Ingredients
Scale
- 1 lb (450 g) ground beef or lamb
- 1/2 cup fresh breadcrumbs
- 1 small onion, finely chopped
- 2 cloves garlic, minced
- 1 large egg
- 1/4 cup chopped fresh parsley
- 1 teaspoon dried oregano
- Salt and pepper to taste
- 2 tablespoons olive oil
- 1 lemon, juiced and zested
- 1 1/2 cups orzo pasta
- 4 cups chicken or vegetable broth
- Fresh dill and additional parsley for garnish
Instructions
- In a mixing bowl, combine ground beef or lamb, breadcrumbs, chopped onion, minced garlic, egg, parsley, oregano, salt, and pepper. Mix well and shape into small meatballs.
- Heat olive oil in a large skillet over medium heat. Cook meatballs until browned on all sides and cooked through, about 8-10 minutes. Remove and set aside.
- In the same skillet, toast orzo for 2-3 minutes until lightly golden. Add broth and bring to a boil. Reduce heat, cover, and simmer until orzo is tender and liquid absorbed, about 10 minutes.
- Stir in lemon juice and zest into the orzo.

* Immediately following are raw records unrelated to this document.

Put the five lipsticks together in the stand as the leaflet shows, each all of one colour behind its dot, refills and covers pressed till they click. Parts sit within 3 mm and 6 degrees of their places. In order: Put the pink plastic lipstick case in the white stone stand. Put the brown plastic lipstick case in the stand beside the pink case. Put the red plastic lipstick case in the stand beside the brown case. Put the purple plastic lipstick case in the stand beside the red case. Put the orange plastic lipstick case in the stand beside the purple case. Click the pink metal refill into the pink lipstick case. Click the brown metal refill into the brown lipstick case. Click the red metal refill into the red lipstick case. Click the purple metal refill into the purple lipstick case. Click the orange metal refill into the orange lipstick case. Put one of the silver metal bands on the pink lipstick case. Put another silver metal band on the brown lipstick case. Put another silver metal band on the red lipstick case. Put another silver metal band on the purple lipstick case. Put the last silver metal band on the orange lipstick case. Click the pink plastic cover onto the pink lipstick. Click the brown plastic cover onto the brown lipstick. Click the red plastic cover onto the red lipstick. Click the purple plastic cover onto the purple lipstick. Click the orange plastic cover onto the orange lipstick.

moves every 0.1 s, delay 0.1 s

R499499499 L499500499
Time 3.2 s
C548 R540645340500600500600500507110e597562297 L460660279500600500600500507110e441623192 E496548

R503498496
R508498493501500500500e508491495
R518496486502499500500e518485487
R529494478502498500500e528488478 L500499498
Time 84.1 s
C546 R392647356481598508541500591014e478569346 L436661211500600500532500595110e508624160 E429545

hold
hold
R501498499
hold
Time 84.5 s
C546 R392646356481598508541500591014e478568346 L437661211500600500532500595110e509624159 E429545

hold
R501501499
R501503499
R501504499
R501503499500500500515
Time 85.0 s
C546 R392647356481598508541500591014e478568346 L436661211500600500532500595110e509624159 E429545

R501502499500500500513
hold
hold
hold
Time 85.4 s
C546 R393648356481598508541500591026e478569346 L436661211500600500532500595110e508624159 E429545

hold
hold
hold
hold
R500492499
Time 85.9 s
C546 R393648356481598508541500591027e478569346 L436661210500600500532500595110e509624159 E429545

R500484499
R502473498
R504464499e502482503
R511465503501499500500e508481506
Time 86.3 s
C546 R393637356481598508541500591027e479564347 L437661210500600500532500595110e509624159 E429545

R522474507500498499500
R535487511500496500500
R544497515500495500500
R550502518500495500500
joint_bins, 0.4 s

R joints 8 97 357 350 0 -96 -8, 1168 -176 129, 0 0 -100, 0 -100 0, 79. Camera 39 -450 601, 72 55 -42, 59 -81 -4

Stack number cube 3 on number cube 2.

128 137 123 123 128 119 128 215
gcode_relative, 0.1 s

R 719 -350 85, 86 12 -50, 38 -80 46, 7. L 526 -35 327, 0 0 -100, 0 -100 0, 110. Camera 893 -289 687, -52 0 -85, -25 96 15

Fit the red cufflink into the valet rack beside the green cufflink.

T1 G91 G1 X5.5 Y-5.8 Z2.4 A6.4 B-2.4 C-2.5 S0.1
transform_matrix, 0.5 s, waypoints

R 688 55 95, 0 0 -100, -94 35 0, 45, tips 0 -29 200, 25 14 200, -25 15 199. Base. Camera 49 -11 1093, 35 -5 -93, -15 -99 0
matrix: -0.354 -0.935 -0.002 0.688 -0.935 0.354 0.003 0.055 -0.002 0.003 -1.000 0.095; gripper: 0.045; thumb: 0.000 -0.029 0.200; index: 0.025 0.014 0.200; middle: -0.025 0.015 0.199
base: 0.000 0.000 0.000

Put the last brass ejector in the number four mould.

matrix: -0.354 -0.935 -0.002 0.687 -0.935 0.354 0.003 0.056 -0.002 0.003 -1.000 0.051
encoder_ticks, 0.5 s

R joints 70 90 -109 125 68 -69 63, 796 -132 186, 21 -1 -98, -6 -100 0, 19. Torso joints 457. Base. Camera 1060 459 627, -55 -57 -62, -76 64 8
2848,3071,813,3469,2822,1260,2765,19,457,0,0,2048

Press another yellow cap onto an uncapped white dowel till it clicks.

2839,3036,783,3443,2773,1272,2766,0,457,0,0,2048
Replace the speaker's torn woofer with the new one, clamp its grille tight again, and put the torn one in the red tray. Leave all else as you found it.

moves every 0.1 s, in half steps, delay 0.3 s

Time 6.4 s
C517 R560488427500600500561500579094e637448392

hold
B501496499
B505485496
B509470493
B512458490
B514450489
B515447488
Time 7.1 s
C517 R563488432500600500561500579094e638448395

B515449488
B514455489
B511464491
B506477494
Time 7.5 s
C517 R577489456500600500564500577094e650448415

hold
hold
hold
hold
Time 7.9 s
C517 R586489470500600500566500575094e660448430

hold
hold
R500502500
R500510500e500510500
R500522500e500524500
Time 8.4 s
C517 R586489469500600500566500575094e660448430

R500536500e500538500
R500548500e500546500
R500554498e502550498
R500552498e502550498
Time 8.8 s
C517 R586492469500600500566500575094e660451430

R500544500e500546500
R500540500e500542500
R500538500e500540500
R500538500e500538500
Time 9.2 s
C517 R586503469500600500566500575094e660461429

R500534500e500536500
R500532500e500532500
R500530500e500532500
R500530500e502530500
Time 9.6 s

Gently fold in cooked meatballs, and cook for an additional 2-3 minutes to meld flavors.
- Garnish with fresh dill and parsley, and serve hot with your favorite Mediterranean sides.
Notes
- Chopping kalamata olives or sun-dried tomatoes can add extra flavor and richness.
- Substitute ground turkey or chicken for a healthier variation.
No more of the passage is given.